Modifying a rule in a policy

You can modify a rule within an existing policy.

After logon, you must first search for the policy using the filtering feature:

GET http://localhost:8082/7.0/elements/fw_policy?filter=HQ Policy

After the policy is found, you can retrieve a specific type of rule with the following request:

http://localhost:8082/7.0/elements/fw_policy/56

GET http://localhost:8082/7.0/elements/fw_policy/56

These special links to the Firewall Policy retrieve all applicable rules in the current policy:
  • fw_ipv4_access_rules — Retrieves all Firewall IPv4 Access rules
  • fw_ipv6_access_rules — Retrieves all Firewall IPv6 Access rules
  • fw_ipv4_nat_rules — Retrieves all Firewall IPv4 NAT rules
  • fw_ipv6_nat_rules — Retrieves all Firewall IPv6 NAT rules
For example, in Firewall IPv4 Access rules, the first rule is @514.0:
{
        "href": "http://localhost:8082/7.0/elements/fw_policy/56/fw_ipv4_access_rule/514",
        "name": "Rule @514.0",
        "type": "fw_ipv4_access_rule"
}

GET http://localhost:8082/7.0/elements/fw_policy/56/fw_ipv4_access_rule/514

The content of the @514 Firewall IPv4 Access rule is retrieved:
    {
        "comment": "Set logging default, set long timeout for SSH connections",
        "is_disabled": false,
        "key": 2543,
        "link":
        [
            {
                "href": "http://localhost:8082/7.0/elements/fw_policy/56/fw_ipv4_access_rule/514",
                "rel": "self",
                "type": "fw_ipv4_access_rule"
            }
        ],
        "parent_policy": "http://localhost:8082/7.0/elements/fw_policy/56",
        "rank": 4,
        "read_only": false,
        "system": false,
        "tag": "514.0"
}

The result has ETag: MjU0Mzk4MTEzMDYyMzMyMzYxMTg= as the HTTP response header.

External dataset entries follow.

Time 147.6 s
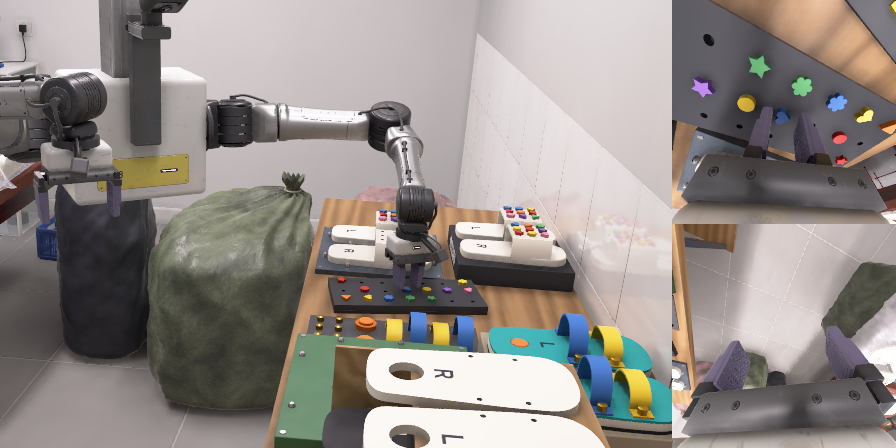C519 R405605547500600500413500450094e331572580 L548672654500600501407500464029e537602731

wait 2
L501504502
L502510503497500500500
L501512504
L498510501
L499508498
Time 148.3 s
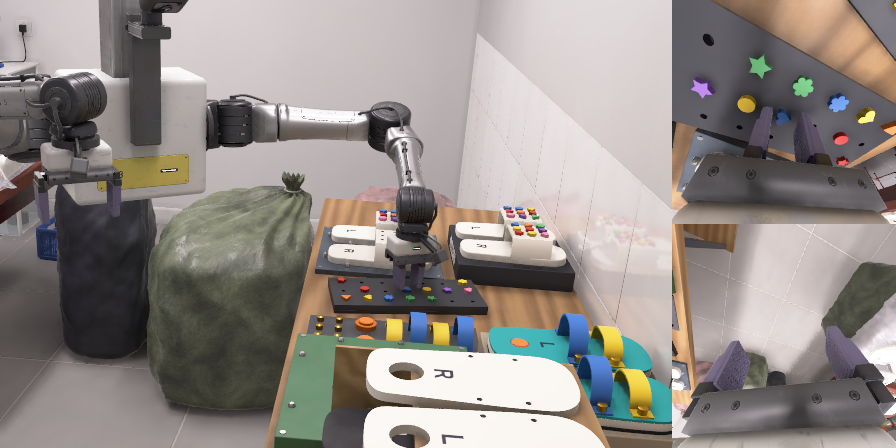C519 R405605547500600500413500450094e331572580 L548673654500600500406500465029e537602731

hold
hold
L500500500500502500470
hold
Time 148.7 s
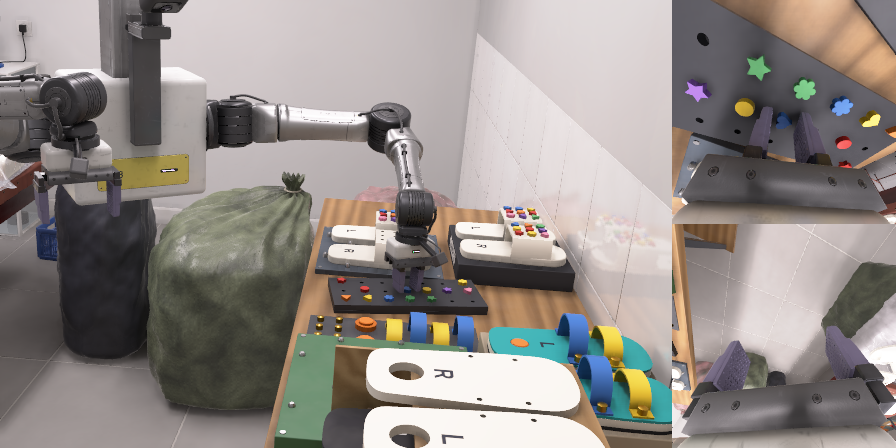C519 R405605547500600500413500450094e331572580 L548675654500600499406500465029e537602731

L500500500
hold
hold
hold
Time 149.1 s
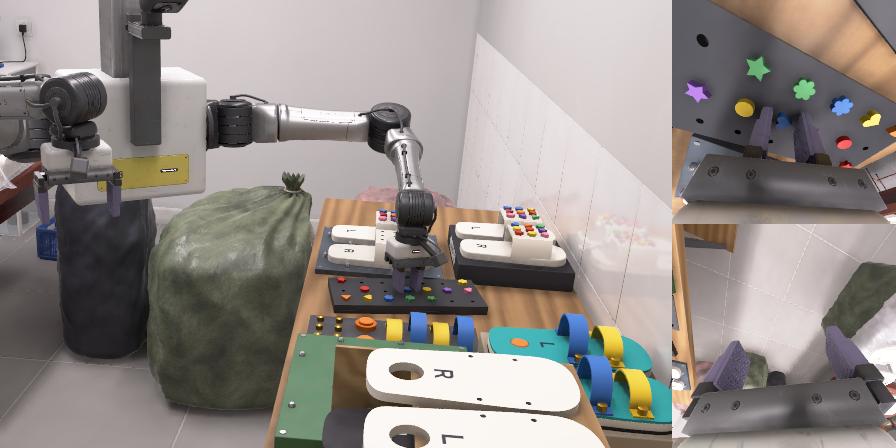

This rule seems to be a comment rule (no source/destination/service attributes are defined), so you could update the comment, for example:

PUT http://localhost:8082/7.0/elements/fw_policy/56/fw_ipv4_access_rule/514

The new JSON content with the updated comment and If-Match: MjU0Mzk4MTEzMDYyMzMyMzYxMTg= as the HTTP request header returns a 200 HTTP response status code and the following in the HTTP response header:

http://localhost:8082/7.0/elements/fw_policy/56/fw_ipv4_access_rule/514

See addRuleAndUpload.py JSON or XML samples.